30 dias após 12 meses, com 1/3 constitucional, idêntico ao CLT. Lei 10.097/2000 garante explicitamente que aprendiz tem direito a férias.
Férias devem coincidir com período de férias escolares quando possível (art. 25 do Decreto 9.579/2018).
1/12 por mês trabalhado. Mesmas regras de pagamento (1ª parcela até 30/nov, 2ª até 20/dez).
2% do salário, depositado mensalmente — alíquota REDUZIDA em relação aos 8% do CLT padrão. Em rescisão sem justa causa, multa de 40% sobre o saldo continua valendo.
A alíquota reduzida de 2% (em vez de 8%) é um incentivo pra empresas contratarem aprendizes. Quem trabalha por 2 anos como aprendiz acumula bem menos FGTS do que faria em CLT padrão equivalente.
Lei 10.097 limitava idade a 18 anos; a Lei 11.180/2005 ampliou pra 24 anos. Pessoas com deficiência (PCD) podem ser aprendizes sem limite máximo de idade.
Empresas médias e grandes (a partir de 7 empregados em funções que exigem formação profissional) DEVEM contratar entre 5% e 15% do quadro como aprendizes (art. 429 CLT). Quem não cumpre paga multa em fiscalização do MTE.

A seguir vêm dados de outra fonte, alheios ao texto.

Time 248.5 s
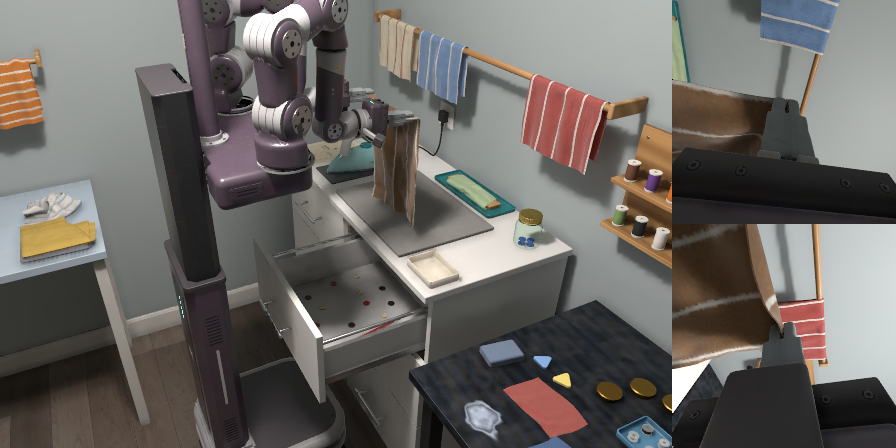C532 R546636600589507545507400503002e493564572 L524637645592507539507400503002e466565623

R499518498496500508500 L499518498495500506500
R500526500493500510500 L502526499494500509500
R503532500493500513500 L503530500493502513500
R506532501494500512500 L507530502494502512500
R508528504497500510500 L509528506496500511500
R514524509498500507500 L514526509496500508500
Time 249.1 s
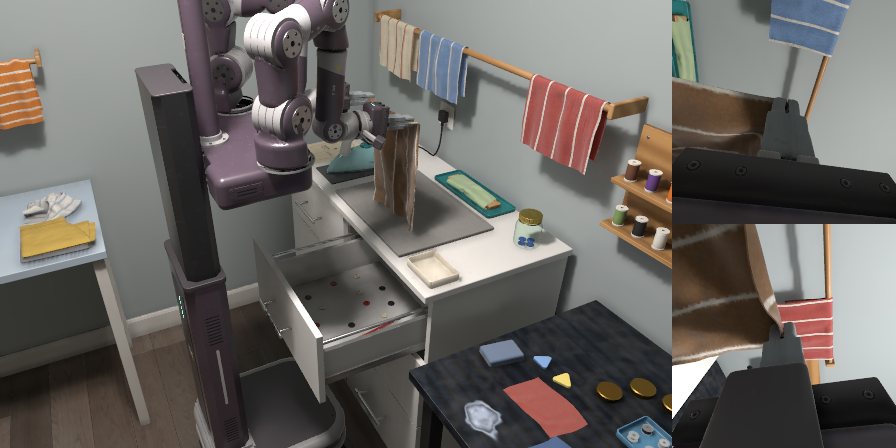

Máximo 2 anos. Após esse período, ou o aprendiz é efetivado em vaga regular ou o contrato termina sem aviso prévio (mas com 13º e férias proporcionais + multa do FGTS 40%).
Pelo menos 25% da carga horária deve ser aula teórica no SENAI/SENAC/SENAR ou outra entidade qualificadora. O tempo de aula CONTA como jornada e é remunerado.
Aprendiz NÃO pode fazer hora extra (art. 432 CLT). Empresa que extrapola jornada de aprendiz se sujeita a autuação e o tempo excedente ainda assim é remunerado.
Aprendizagem é um regime CLT 'reduzido': mesma estrutura formal (CTPS, salário, encargos) mas com várias regras enxutas pra refletir que é um contrato pedagógico. As diferenças cruciais são salário proporcional à jornada (calculado sobre salário mínimo), FGTS reduzido a 2% (contra 8%), proibição de hora extra e duração máxima de 2 anos. Em compensação, garante 25% do tempo em formação remunerada — ativo curricular relevante.
A Lei da Aprendizagem (10.097/2000) é uma das poucas políticas brasileiras de emprego juvenil que de fato gerou efeito visível — mais de 600 mil contratos ativos no auge dos anos 2010. A combinação de jornada reduzida (não atrapalha estudos), salário proporcional ao mínimo e formação técnica remunerada cria um perfil de contratação atraente pra empresas que precisam de mão de obra entry-level e jovens que querem currículo profissional.
A obrigatoriedade da cota (5% a 15% do quadro de funções que exigem formação) é o que sustenta o programa em escala. Empresas médias e grandes precisam contratar aprendizes — não é opcional. Quem não cumpre é autuado pelo Ministério do Trabalho com multas que variam de R$ 400 a R$ 4.000 por aprendiz não contratado, dependendo do porte e da reincidência.
O FGTS reduzido a 2% (em vez dos 8% do CLT padrão) é o principal incentivo financeiro pra empresa. Em 2 anos de contrato, um aprendiz acumula entre R$ 460 e R$ 690 de FGTS depositado (sobre salário típico), contra R$ 1.840-2.760 que acumularia em CLT padrão equivalente. Pra empresa, isso compensa o custo de adaptar processos pra incluir formação supervisionada.
Pra o jovem, o programa funciona como ponte profissional. 25% do tempo é dedicado a aulas teóricas em entidade qualificadora (SENAI, SENAC, SENAR, IEL, etc) — esse tempo é remunerado. No fim dos 2 anos, ou o aprendiz é efetivado como empregado regular (com salário e FGTS cheios) ou deixa o programa com certificado de qualificação profissional. Estudos do MTE indicam taxa de efetivação em torno de 30-40% nos setores que mais contratam aprendizes (varejo, alimentação, indústria leve).